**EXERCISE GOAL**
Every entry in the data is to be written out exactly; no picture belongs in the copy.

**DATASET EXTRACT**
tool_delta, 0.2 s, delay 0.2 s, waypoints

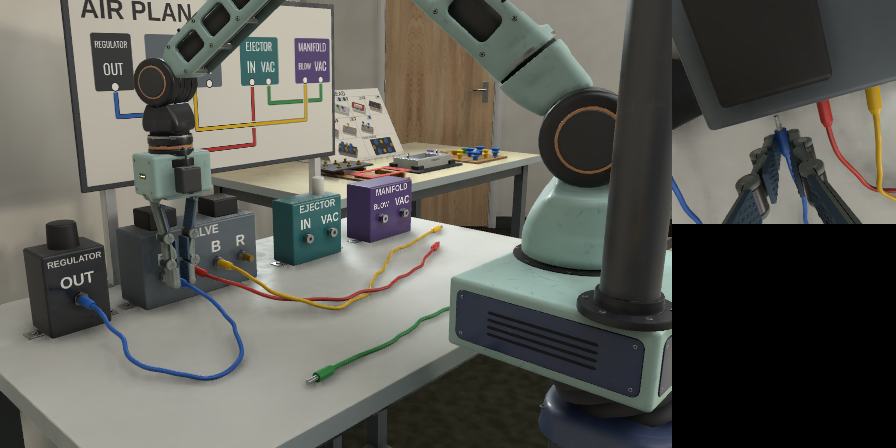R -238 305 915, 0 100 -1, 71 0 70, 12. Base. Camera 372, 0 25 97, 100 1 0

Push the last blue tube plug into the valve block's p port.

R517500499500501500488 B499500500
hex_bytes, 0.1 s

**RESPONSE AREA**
tool_delta, 0.2 s, delay 0.2 s, waypoints

R -238 305 915, 0 100 -1, 71 0 70, 12. Base. Camera 372, 0 25 97, 100 1 0

Push the last blue tube plug into the valve block's p port.

R517500499500501500488 B499500500
hex_bytes, 0.1 s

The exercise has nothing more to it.